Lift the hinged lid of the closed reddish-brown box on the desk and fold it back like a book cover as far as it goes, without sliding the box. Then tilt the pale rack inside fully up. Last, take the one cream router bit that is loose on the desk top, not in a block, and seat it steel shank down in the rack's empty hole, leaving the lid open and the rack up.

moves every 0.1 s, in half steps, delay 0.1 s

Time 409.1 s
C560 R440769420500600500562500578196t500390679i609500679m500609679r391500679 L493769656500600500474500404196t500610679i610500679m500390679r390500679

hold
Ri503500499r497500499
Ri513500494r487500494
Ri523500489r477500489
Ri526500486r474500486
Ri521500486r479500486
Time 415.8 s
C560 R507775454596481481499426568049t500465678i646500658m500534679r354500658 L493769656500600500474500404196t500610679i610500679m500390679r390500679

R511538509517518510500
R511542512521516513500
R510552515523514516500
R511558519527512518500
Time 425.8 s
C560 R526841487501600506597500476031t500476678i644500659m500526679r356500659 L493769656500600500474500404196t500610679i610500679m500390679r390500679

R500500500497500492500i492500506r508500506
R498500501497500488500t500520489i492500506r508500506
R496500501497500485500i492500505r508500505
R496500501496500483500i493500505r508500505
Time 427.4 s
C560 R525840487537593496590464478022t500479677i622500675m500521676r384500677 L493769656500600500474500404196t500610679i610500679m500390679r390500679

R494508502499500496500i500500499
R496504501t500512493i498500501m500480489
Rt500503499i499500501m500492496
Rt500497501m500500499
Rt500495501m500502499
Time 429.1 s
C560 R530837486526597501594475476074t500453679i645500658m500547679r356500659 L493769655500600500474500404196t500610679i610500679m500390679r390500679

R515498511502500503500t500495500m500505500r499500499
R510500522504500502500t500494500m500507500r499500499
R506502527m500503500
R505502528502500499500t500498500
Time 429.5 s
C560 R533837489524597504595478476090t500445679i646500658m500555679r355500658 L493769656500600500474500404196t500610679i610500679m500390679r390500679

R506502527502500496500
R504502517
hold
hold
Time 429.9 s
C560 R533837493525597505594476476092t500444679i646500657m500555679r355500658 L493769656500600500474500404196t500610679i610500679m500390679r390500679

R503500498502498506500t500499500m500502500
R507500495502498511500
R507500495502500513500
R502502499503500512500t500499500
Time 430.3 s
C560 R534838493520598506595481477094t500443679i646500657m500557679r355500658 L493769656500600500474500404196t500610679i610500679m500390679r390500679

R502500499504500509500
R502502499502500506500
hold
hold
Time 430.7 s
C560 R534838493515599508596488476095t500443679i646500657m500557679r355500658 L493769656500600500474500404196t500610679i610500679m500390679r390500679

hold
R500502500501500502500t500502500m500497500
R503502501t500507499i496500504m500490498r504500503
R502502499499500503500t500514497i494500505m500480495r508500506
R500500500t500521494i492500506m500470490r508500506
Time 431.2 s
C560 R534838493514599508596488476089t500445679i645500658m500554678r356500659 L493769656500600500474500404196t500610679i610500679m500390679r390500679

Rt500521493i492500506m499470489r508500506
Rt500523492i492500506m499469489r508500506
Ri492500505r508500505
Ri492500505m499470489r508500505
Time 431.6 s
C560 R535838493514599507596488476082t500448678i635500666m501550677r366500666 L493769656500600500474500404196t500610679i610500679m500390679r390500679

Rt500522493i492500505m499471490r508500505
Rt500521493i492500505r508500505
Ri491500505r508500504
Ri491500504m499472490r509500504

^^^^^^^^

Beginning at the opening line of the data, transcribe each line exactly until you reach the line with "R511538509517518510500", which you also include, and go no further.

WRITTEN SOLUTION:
Lift the hinged lid of the closed reddish-brown box on the desk and fold it back like a book cover as far as it goes, without sliding the box. Then tilt the pale rack inside fully up. Last, take the one cream router bit that is loose on the desk top, not in a block, and seat it steel shank down in the rack's empty hole, leaving the lid open and the rack up.

moves every 0.1 s, in half steps, delay 0.1 s

Time 409.1 s
C560 R440769420500600500562500578196t500390679i609500679m500609679r391500679 L493769656500600500474500404196t500610679i610500679m500390679r390500679

hold
Ri503500499r497500499
Ri513500494r487500494
Ri523500489r477500489
Ri526500486r474500486
Ri521500486r479500486
Time 415.8 s
C560 R507775454596481481499426568049t500465678i646500658m500534679r354500658 L493769656500600500474500404196t500610679i610500679m500390679r390500679

R511538509517518510500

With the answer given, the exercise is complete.